Mr. Obama added yesterday, with his customary modesty, that "we're also moving quickly on steps to ensure that a catastrophe like this never happens again." This mainly seems to mean delaying or banning any offshore drilling leases in America.

The White House extended its moratorium on deep water drilling permits for another six months, suspended upcoming lease sales in the Gulf, suspended indefinitely 33 deep water exploratory wells, and delayed a drilling program in Alaska's Chukchi and Beaufort seas that was scheduled for next month. The green lobby has been obsessed with the last item for years; a crisis is a terrible thing to waste.

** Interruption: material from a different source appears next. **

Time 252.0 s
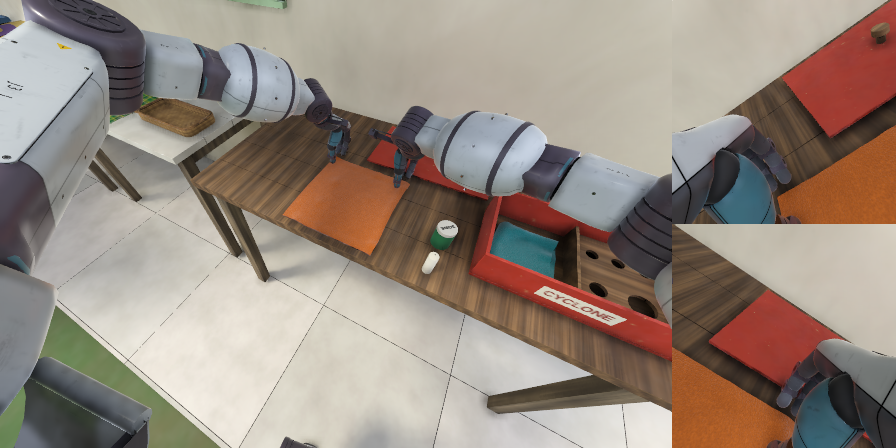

Drilling on the Outer Continental Shelf accounts for about 27% of U.S. domestic oil production, and overreacting politically to a genuine disaster isn't in anyone's interests. Senator Mary Landrieu (D., La.) noted in a recent letter to Mr. Salazar that the moratorium even on the 57 Gulf platforms drilling in shallow water, which is much safer and with fewer risks, will result in more than 5,000 lost jobs if work doesn't resume within six weeks.

More broadly, whatever Mr. Obama's ambitions for windmills and plug-in cars, the world is dependent on oil. Most of the demand growth is coming from China, India and the developing world, and if America doesn't produce its own energy it will merely import it from somewhere else.

Messrs. Obama and Salazar claim to believe that one more bureaucratic reshuffle can prevent oil spills. They would be more honest, and reduce cynicism about government, if they acknowledged that no human endeavor is without risk, and that government can't prevent every accident.